Tuntutan kita tidaklah muluk-muluk, hanya berharap agar mereka berpikir dan berbuat untuk kepentingan rakyat  yang telah bersusah payah memilihnya, bukan berpikir untuk kepentingan diri sendiri dan kelompoknya, bukan memamerkan kontroversi perebutan kursi dan kelengkapan DPR, dan bukan pula untuk melemahkan KPK

Dalam kurun waktu setahun ini , hampir tiap bulan ada usulan dan gagasan yang aneh-aneh, yang tidak ada relevansinya dengan  kepentingan rakyat, padahal mereka sadar bahwa mereka itu dipilih langsung oleh rakyat dan bekerja untuk rakyat. Mereka berantam dalam sidang pleno, melakukan kunjungan kerja yang mewah, memperjuangkan proyek gedung mewah yang menakjubkan, mengajukan proyek kasur empuk, usulan kenaikan gaji dan tunjangan yang terpaksa harus ditolak oleh pemerintah, dan  yang terakhir upaya melindungi diri dengan jalan mematikan KPK yang berfungsi melindungi kekayaan negara dan uang rakyat. 

Rangkuman cerita diatas membuat rakyat merasa miris dan hilang kepercayaan kepada wakilnya. Sepak terjang wakil rakyat yang memuakan ini diyakini tidak merupakan sesuatu yang berdiri sendiri, berkait kelindan dengan Partai Politik yang semestinya bertanggung jawab terhadap kadernya. 

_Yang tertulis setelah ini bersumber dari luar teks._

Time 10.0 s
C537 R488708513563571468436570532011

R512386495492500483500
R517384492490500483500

Bisa jadi pola rekrutmen yang salah sehingga Parpol salah dalam menempatkan kadernya  sebagai wakil rakyat, dan tidak tertutup pula kemungkinan, bahwa apa yang dilakukan wakil rakyat hari ini adalah perintah partai politik yang harus dijalankannya. Kemungkinan – kemungkinan itu mencerminkan betapa tidak siapnya Parpol dalam menopang usaha menumbuhkembangkan kehidupan demokrasi. Kekuasaan yang diraih lewat PEMILU tidak mereka manfaatkan sebesar-besarnya untuk kepentingan rakyat, tetapi untuk kepentingan partai dan golongannya. 

Belajar dari peristiwa diatas, hari ini rakyat seharusnya mengevaluasi kembali akan pilihannya dimasa lalu agar tidak terjebak untuk kedua kalinya dalam Pemilukada serentak yang akan berlangsung pada Desember mendatang. Pemilu yang sudah kita ikuti berkali-kali menghasilkan sesuatu yang mengecewakan dan kita tidak mau kekecewaan itu muncul kembali dalam PEMILUKADA kali ini. 

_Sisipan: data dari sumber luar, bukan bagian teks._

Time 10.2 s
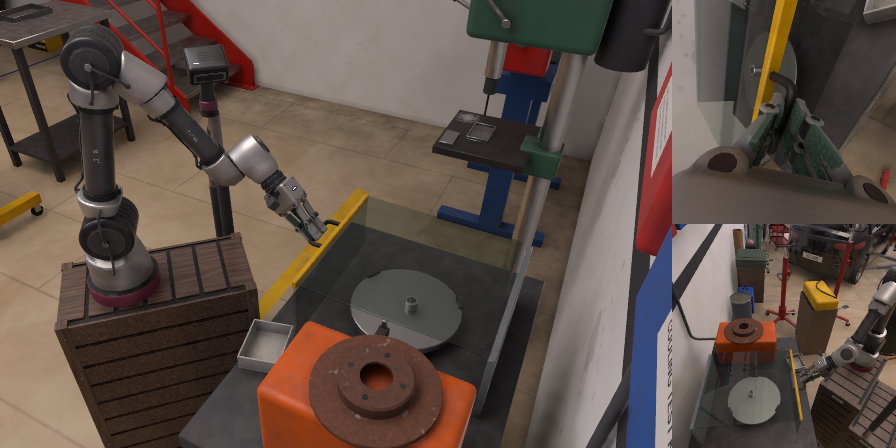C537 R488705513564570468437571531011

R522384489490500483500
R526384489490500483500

Hiruk pikuk soal pengajuan revisi Undang-Undang KPK yang berkembang pada akhir-akhir ini cukup membuat kita kecewa, dalam materi yang mereka usulkan itu terdapat unsur-unsur yang melemahkan KPK,  padahal mereka tau bahwa rakyat masih sangat membutuhkan KPK sebagai lembaga yang melindungi segenap harta dan kekayaan negara dari tangan penjarah yang bernama KORUPTOR. Partai yang berusaha melemahkan KPK itu dengan sengaja bersikap melawan kehendak rakyat dan oleh karenanya mari kita lawan dengan cara TIDAK MEMILIH Kepala Daerah yang dicalonkannya.